In June 2015, nearly 200 scientists from NCI, NIH, and other organizations gathered for the “Applying NCI Etiologic Epidemiologic Discoveries to Reduce Cancer Burden” symposium. The event, hosted by DCEG, targeted the etiologic epidemiologist considering the earliest steps of new discovery application.
Etiologic epidemiologists at NCI study the patterns, determinants and development of cancer. The successful identification of a causal agent or informative biomarker raises hopes of application to reduce cancer incidence and mortality, but a strong association does not necessarily mandate or assure application. The formal study of how best to apply such findings is not new, but methods are evolving and this topic merits increased collaborative attention from etiologists and translational researchers.
The symposium featured interactive, participatory sessions with ample time for questions from the audience. Margaret A. Tucker, M.D., Director of DCEG’s Human Genetics Program, welcomed attendees and set the stage for a day of engaging discussion.
Dr.

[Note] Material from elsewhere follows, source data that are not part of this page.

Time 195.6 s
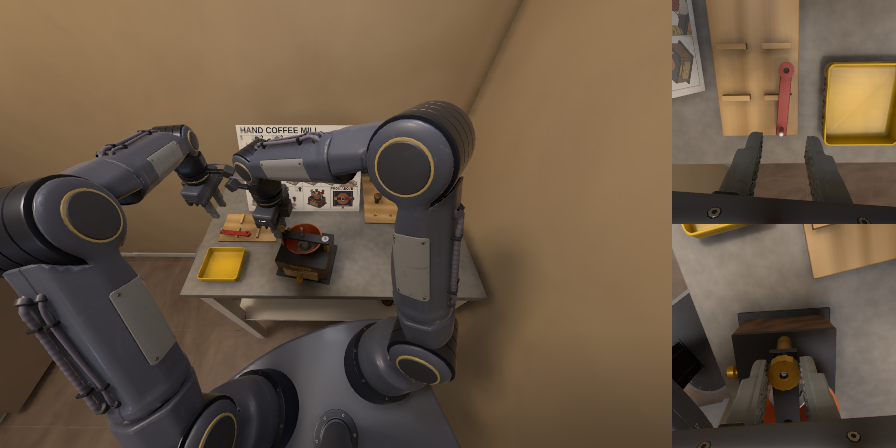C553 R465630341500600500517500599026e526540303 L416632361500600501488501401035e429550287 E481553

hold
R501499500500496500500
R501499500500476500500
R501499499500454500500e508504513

Tucker and Mark Schiffman, M.D., M.P.H., moderated the first session, “The intersection of etiologic epidemiology and application: Where we stand and visions for improvement.” Stephen J. Chanock, M.D., Director of DCEG, Mark Sherman, M.D., NCI Division of Cancer Prevention, and Robert Croyle, Ph.D., Director of the NCI Division of Cancer Control and Population Sciences (DCCPS), presented the perspective of the ir respective Divisions.

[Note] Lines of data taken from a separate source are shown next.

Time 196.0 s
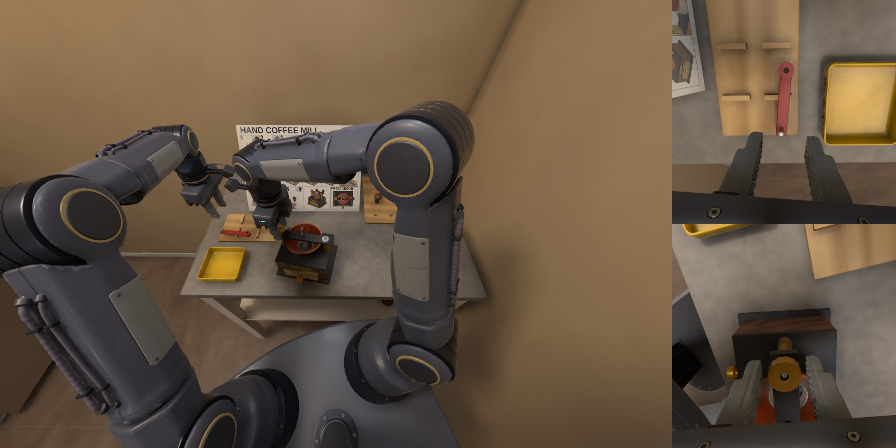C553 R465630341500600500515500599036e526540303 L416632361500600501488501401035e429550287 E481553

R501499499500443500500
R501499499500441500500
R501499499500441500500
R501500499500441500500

The next session, “Deciding on the adequacy of evidence: illustrated by case studies,” was moderated by Dr. Joe Selby, Patient-Centered Outcomes Research Institute (PCORI), and Dr. Christine Berg, Johns Hopkins School of Medicine. Dr. Selby, Amy Berrington de González, D.Phil., Chief of the Radiation Epidemiology Branch, Aaron Blair, Ph.D., M.P.H., Demetrius Albanes, M.D., Dr. Ruth Etzioni, Fred Hutchinson Cancer Research Center, and Robert N. Hoover, M.D., Sc.D., Director of the Epidemiology and Biostatistics Program, spoke about a variety of topics, including PCORI; case-studies on the application of findings to reduce exposure to radiation, occupational, and environmental carcinogens; the evolution of prostate cancer screening programs; and clinical use and management of menopausal hormone therapy.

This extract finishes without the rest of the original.